What it is
An LLM gateway is a reverse proxy for model APIs. The operator wires up keys for OpenAI, Anthropic, Google, Mistral, their own Ollama box, and a handful of fine-tunes; the gateway exposes a single OpenAI-compatible endpoint and handles routing, rate-limiting, fallback, observability, and cost accounting. LiteLLM is the Python-native one (most common in research); OneAPI is the Go/Chinese-ecosystem one (most common in commercial deployments). Portkey, Helicone-Proxy, and APISIX-AI sit in the same niche.
What goes wrong
The gateway holds the operator’s entire AI billing relationship.

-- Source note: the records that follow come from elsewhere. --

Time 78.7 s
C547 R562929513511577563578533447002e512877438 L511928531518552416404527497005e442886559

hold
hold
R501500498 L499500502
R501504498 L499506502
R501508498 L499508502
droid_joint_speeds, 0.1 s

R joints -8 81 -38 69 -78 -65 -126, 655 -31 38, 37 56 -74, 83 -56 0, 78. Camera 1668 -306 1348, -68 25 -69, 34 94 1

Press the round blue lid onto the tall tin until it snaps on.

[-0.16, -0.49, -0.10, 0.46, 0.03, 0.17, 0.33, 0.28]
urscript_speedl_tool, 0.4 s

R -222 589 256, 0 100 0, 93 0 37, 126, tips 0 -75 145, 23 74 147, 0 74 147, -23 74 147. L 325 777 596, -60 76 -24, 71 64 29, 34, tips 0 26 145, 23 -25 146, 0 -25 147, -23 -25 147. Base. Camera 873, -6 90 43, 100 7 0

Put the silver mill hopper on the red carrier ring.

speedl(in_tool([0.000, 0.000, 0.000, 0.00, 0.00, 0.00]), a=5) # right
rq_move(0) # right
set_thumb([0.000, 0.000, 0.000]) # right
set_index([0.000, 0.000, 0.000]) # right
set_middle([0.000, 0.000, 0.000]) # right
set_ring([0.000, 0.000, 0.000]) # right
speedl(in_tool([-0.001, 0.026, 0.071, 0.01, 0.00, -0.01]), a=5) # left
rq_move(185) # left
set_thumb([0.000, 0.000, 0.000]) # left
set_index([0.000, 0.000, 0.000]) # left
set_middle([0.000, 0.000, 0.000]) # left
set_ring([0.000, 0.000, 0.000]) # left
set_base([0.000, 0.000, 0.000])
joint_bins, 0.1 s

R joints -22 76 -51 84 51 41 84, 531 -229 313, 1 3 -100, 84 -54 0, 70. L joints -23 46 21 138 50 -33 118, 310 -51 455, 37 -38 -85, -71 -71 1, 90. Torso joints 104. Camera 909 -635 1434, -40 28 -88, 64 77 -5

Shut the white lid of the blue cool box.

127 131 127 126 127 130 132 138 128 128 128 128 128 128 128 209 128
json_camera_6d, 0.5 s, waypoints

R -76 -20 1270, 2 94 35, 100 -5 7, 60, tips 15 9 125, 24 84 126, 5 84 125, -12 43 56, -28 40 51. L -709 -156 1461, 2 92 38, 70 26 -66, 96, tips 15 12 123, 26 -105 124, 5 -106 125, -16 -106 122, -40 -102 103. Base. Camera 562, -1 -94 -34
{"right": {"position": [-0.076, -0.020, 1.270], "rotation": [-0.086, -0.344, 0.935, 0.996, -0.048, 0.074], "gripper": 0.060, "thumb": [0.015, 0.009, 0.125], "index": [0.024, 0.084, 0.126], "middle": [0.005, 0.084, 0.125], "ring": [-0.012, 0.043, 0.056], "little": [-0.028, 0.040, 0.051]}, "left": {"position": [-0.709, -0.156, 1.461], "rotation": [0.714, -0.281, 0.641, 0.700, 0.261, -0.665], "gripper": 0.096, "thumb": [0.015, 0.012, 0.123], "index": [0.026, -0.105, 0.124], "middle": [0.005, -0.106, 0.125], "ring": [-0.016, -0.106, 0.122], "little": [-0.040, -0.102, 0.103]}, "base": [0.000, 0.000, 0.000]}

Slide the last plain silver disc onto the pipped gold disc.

If it’s exposed without auth, an attacker can route arbitrary prompts through any of the configured providers: burning the operator’s quota, exfiltrating embedded prompts that may contain customer data, and racking up usage charges on premium models. Worse: the admin panel typically lists every model alias, the keys behind them, and the per-user/per-team budget. The attacker learns the operator’s whole AI org chart before issuing a single request.
How we test
We confirm the gateway by its /v1/models response shape (LiteLLM’s is
distinct from a vanilla OpenAI proxy), then check /health/readiness and
/key/info for admin-key reachability. The key endpoint, when unauthenticated,
returns the operator’s full virtual-key inventory including budget caps and
team assignments. We do not issue paid completions. The catalogue is enough
to demonstrate the quota-drain risk and identify the operator.